PS: j'ai pensé aussi à ceux qui veulent "mettre le ton". On peut appuyer la dramatisation sur les mots importants (en gras), ou souligner l'importance d'une notion par un soulignement. A chacun donc, de faire sa propre émission de radio.
C'est un sacré week-end de football que nous venons de vivre sur tous les stades du pays! A deux journées de la fin d'un championnat comme on en n'avait plus connu depuis des lustres, tant il demeure incertain à tous les niveaux du classement, le suspense demeure entier. Aucun verdict n'a encore été délivré (si ce n'est la relégation du Club Doyen (1) déjà inscrite dans les tablettes); l'antépénultième journée n'a pas été avare de surprises et rebondissements, et n'a fait qu'accroitre encore l'indécision générale.

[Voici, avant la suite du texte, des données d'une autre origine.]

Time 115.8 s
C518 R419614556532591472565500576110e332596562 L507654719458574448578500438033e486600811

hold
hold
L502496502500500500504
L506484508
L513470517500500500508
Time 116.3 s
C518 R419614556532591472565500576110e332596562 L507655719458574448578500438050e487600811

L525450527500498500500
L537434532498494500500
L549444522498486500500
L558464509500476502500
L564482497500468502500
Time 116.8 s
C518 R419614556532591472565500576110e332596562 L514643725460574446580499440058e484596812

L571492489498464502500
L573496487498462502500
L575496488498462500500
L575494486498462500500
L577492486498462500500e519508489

Résumons-nous. Paris Saint Germain a une fois encore cédé à ses vieux démons, le club de la Capitale a encore mis un genou en terre, et cette fois dans son jardin du Parc Des Princes. Toujours incapables de saisir cette saison les opportunités lorsqu'elles s'offraient à eux, les hommes de Paul Le Guen se sont laissés surprendre par une surprenante équipe d'Auxerre, naguère moribonde, mais qui décidément termine son championnat pied au plancher. Avec cette nouvelle défaite "à la maison", le team sangermanois voit s'éloigner un peu plus ses rêves de ligue des champions, relégué qu'il est à quatre longueurs de la troisième place qualificative pour le tour préliminaire de la compétition...

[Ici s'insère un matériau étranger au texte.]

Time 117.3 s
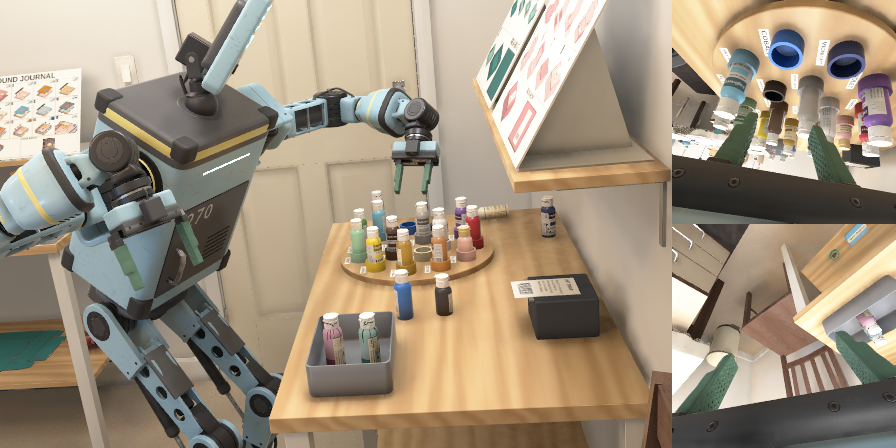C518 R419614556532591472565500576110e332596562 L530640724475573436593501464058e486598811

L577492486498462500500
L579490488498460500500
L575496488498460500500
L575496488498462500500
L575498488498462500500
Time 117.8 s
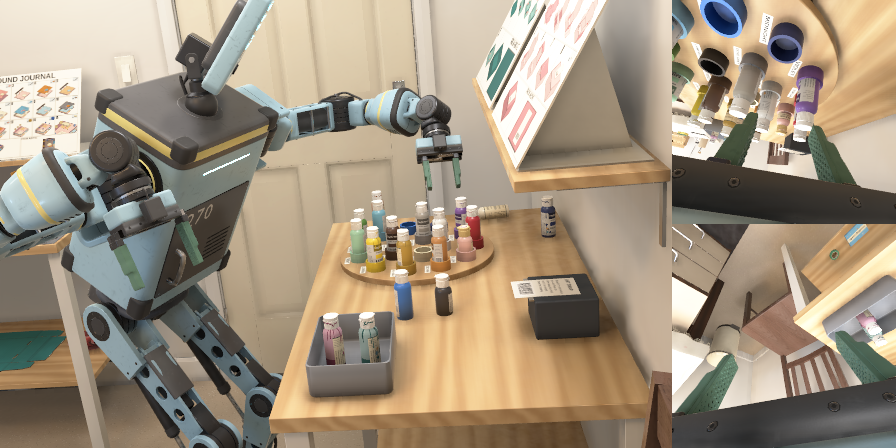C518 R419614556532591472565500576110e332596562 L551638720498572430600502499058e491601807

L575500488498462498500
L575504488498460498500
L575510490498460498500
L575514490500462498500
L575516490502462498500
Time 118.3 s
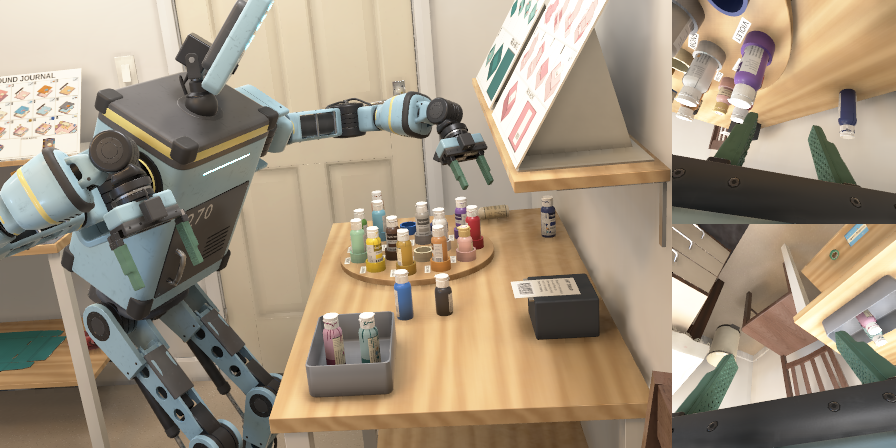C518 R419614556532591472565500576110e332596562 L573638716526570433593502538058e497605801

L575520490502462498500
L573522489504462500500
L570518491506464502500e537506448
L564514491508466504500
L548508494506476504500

... Place à laquelle le champion sortant s'accroche, faute de mieux. Mais c'est peu dire qu'il sera difficile de la lui arracher. Les lyonnais ont en effet courageusement redressé la tête, et de la plus belle des façons, allant s'imposer trois à un en Cité Phocéenne, à l'issue d'une rencontre où la déception se lisait sans mal sur le visage de tous les marseillais. Ceux-ci n'ont ils pas, en effet, vu s'envoler bien plus que les trois points de la victoire?... mais aussi, selon toute vraisemblance, le titre de Champion qui leur semblait pourtant promis, à l'heure du coup d'envoi? Face à des Lyonnais revenchards, les hommes de Gerets, bien trop laxistes en défense, rattrapés par leurs vieux démons, ont donc par trois fois vu trembler leurs filets, au grand dam des soixante mille spectateurs frustrés du Stade Vélodrome.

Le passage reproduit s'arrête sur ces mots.